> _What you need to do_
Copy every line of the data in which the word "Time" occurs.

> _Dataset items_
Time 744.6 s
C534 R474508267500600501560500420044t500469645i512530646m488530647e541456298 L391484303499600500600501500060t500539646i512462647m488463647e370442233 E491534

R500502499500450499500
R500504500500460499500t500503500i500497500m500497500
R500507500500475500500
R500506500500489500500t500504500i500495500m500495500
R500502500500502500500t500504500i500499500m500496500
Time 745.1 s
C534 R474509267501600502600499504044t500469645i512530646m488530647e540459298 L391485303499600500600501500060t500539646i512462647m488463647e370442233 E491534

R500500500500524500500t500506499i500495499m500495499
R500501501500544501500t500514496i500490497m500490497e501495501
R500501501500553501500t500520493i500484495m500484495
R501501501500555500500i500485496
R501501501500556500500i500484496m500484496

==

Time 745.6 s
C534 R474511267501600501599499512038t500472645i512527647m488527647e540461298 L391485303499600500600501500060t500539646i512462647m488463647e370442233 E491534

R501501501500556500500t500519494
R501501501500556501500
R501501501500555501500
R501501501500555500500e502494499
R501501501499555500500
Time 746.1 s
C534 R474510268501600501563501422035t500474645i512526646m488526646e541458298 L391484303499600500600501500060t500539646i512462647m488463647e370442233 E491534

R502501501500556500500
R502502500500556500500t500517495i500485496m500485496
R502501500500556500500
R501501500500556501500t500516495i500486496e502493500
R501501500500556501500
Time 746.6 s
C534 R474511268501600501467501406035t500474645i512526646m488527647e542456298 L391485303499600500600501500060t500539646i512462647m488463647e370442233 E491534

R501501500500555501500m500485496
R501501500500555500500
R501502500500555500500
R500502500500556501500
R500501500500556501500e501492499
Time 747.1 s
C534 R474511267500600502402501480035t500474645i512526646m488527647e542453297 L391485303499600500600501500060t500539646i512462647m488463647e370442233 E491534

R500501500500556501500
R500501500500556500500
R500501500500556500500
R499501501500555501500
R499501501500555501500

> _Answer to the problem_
Time 744.6 s
Time 745.1 s
Time 745.6 s
Time 746.1 s
Time 746.6 s
Time 747.1 s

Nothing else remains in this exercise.